Évelyne Beaudin dénonce aussi que le nouveau programme semble miser sur la construction d’immeubles entièrement consacrés au logement abordable. Dans les années 1990, on s’assurait que tout le monde dans le bloc vivait avec un faible revenu, c’est ce qu’on appelait les habitation à loyer modique. Ce modèle-là a complètement été abandonné parce qu’on a compris que quand il n’y a pas de mixité dans un bloc, ça ne donne pas un bon résultat social, fait valoir la mairesse.

Cette mixité était bien mise de l’avant dans le programme AccèsLogis, croit-elle.

Une motion pour limiter les hausses de loyer jugées abusives

Jeudi matin, Québec solidaire a déposé une motion pour limiter les hausses de loyer jugées abusives.
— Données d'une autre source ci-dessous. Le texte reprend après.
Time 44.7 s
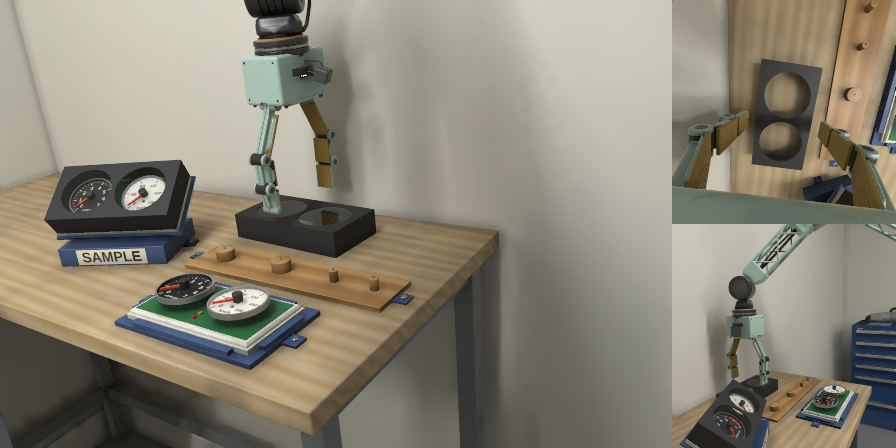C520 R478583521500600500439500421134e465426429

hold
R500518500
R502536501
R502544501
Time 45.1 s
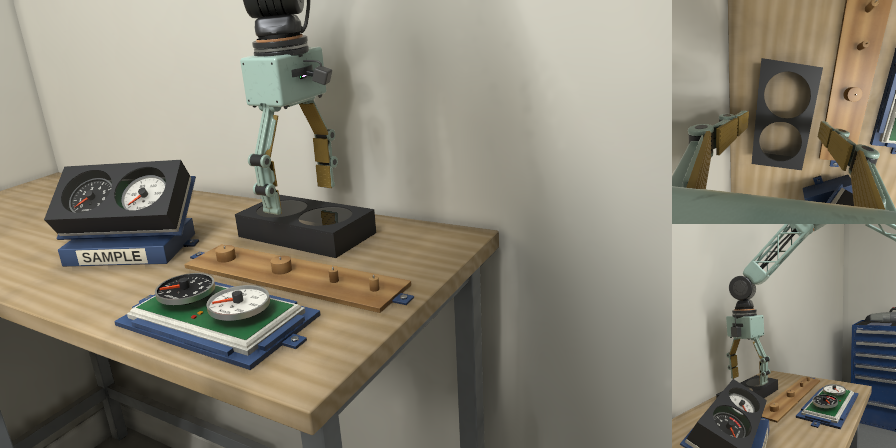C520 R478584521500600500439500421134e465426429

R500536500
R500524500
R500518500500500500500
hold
Cette dernière visait à abolir un article du Code civil qui empêche les locataires d’un immeuble construit il y a moins de cinq ans de contester une augmentation de loyer. La motion a cependant été refusée par la Coalition avenir Québec.

On pense que cette clause-là doit être abolie. Même si le logement a été construit l’année dernière ou il y a deux ans, une hausse de 700 $ par mois comme on l’a vu dans certains endroits au Québec, c’est complètement immoral et ne devrait pas être légal non plus, martèle Christine Labrie, la députée solidaire de Sherbrooke.

« On parle de hausses qui dépassent 30 %. Dans certains cas, 32 % à Magog, un exemple tout près de chez nous.  »

— Une citation de  Christine Labrie, députée solidaire de Sherbrooke

La directrice adjointe du Regroupement des propriétaires d’habitations locatives Annie Lapointe soutient toutefois que cette clause est nécessaire.

J’imagine que ce serait possible d’avoir certaines modalités pour convenir à tous. Toutefois, c’est une clause qui a son importance. C’est pour permettre aux investisseurs de remettre au prix du marché si jamais ça a été mal évalué dès le départ. Il faut qu’il y ait un délai suffisant pour pouvoir s’adapter au marché qui fluctue, souligne-t-elle.

Cette clause-là doit être utilisée à bon escient, pas pour évacuer des locataires, ajoute-t-elle.

Sans vouloir abolir la clause, la ministre de l’Habitation Andrée Laforest a annoncé son intention de réduire le nombre d’années où les loyers peuvent être augmentés sans limites dans les constructions neuves.